On the morning of July 10, 3,000 Union infantrymen, supported by the artillery on Folly Island and the guns of 4 monitors, descended on the southern end of Morris Island. Brig. Gen. Truman Seymour, a company commander at Fort Sumter 2 years before, commanded the assault. Within 4 hours, three-fourths of Morris Island was in his hands. Hopelessly outgunned and outmanned, the Confederate forces fell back to Battery Wagner. The guns of Fort Sumter helped to cover the retreat.

A “desperate” assault upon Wagner the following morning failed, though the parapet was briefly gained. General Gillmore established counterbatteries and tried again on the 18th. From noon until nightfall that day “without cessation or intermission,” Federal guns poured a “storm of shot and shell upon Fort Wagner ... perhaps unequalled in history”; then, some 6,000 troops assaulted—in the van, the 54th Massachusetts, “the first colored regiment of the North to go to war.” In a short savage struggle, Seymour’s force suffered 1,500 casualties. Though one angle of the fort was gained and held for a time, the attack was repulsed.

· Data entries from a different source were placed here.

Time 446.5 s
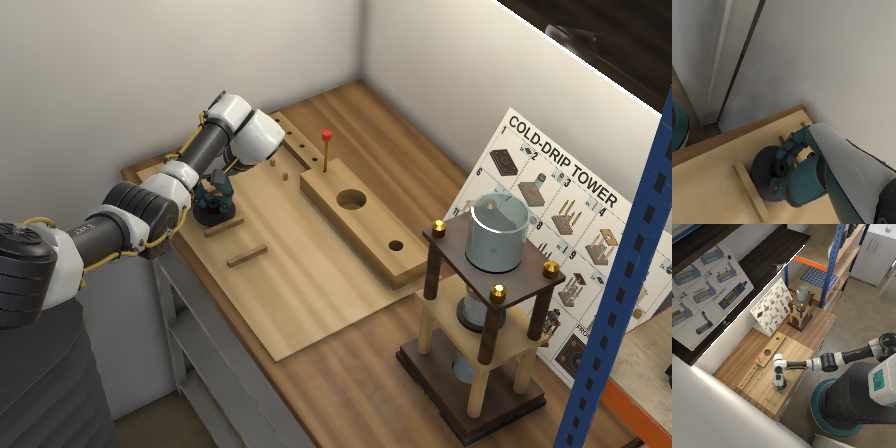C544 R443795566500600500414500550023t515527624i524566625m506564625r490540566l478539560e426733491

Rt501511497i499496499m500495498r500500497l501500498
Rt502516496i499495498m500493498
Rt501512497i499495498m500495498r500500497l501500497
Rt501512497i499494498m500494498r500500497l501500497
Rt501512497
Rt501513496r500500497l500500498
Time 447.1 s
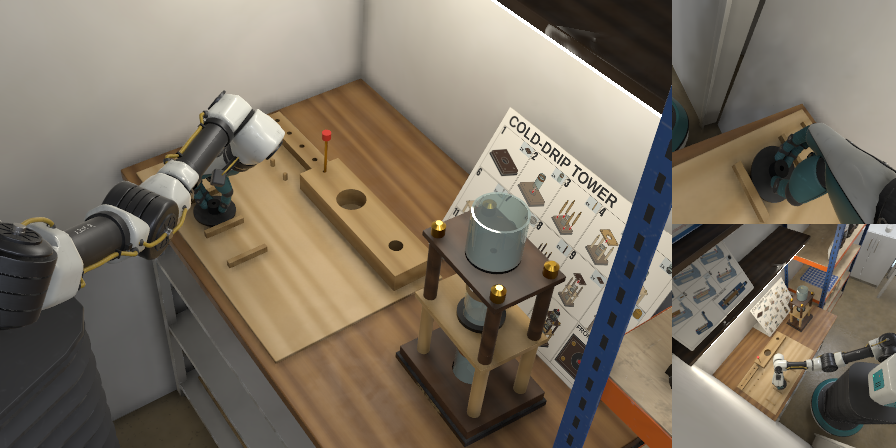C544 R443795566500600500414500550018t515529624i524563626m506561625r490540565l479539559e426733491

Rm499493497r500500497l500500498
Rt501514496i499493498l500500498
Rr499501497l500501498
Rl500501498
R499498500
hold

Thwarted in his plan to secure easy possession of Morris Island as a base for breaching operations against Fort Sumter, General Gillmore now determined to attempt that fort’s reduction from the ground already in his possession. Batteries Wagner and Gregg would be taken by protracted siege operations. At Fort Sumter, removal of guns and ammunition continued apace. Anticipating that Sumter was “liable to be silenced sooner or later,” and fearing attack at other points about the harbor, the Confederate authorities husbanded their resources. By mid-August, Fort Sumter’s armament was reduced to a safe minimum of 38 guns and 2 mortars.

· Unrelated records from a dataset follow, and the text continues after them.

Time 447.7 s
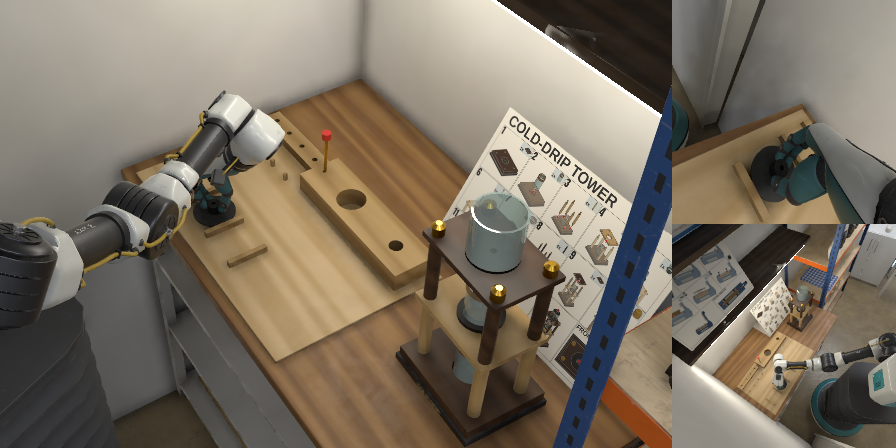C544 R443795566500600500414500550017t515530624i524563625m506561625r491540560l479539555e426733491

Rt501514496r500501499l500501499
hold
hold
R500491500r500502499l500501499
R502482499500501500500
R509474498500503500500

At distances of 2 to 2½ miles from Fort Sumter—distances extraordinary for such operations—Gillmore set up eight batteries of heavy rifled cannon. In the marsh west of Morris Island, where the mud was “like liquid,” his engineers successfully emplaced a “200 pounder” to fire on Charleston; this was to be the notorious “Swamp Angel.”

The first great breach in Fort Sumter’s walls. Left Face interior, August 20, 1863. From an original photograph by G. S. Cook. Courtesy Mrs. T. R. Simmons, Charleston.

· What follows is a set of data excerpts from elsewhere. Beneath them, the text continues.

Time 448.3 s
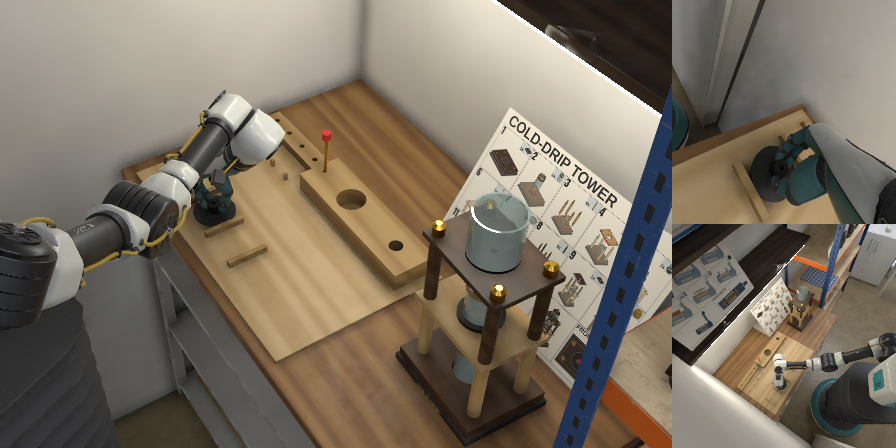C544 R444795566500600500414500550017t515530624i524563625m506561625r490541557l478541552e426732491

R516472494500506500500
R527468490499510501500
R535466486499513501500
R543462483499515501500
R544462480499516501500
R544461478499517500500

The First Great Bombardment of Fort Sumter

After some experimental firing starting August 12, the bombardment of Fort Sumter began in earnest on August 17. Nearly 1,000 shells were hurled at the fort that first day; nearly 5,000 more during the week following. Even at the end of the first day it was obvious that Fort Sumter was never intended to withstand “200 pound Yankee Parrotts.” Then, 3 days later, a 13-ton monster throwing 250-pound shells was added, making 18 rifled cannon in action. Because of the range involved, the fort could not reply to the land batteries, and the monitors presented themselves only fleetingly.

On the 21st, with the “Swamp Angel” in position, Gillmore demanded the evacuation of Fort Sumter and Morris Island, threatening direct fire on the city of Charleston. Gillmore’s ultimatum was unsigned, and General Beauregard was absent from his headquarters; but before confirmation could be secured, Gillmore had opened fire on the city. But little damage had been done when, on the 36th round, the “Swamp Angel” burst. Meanwhile, Beauregard had delivered an indignant reply. The bombardment of Fort Sumter continued.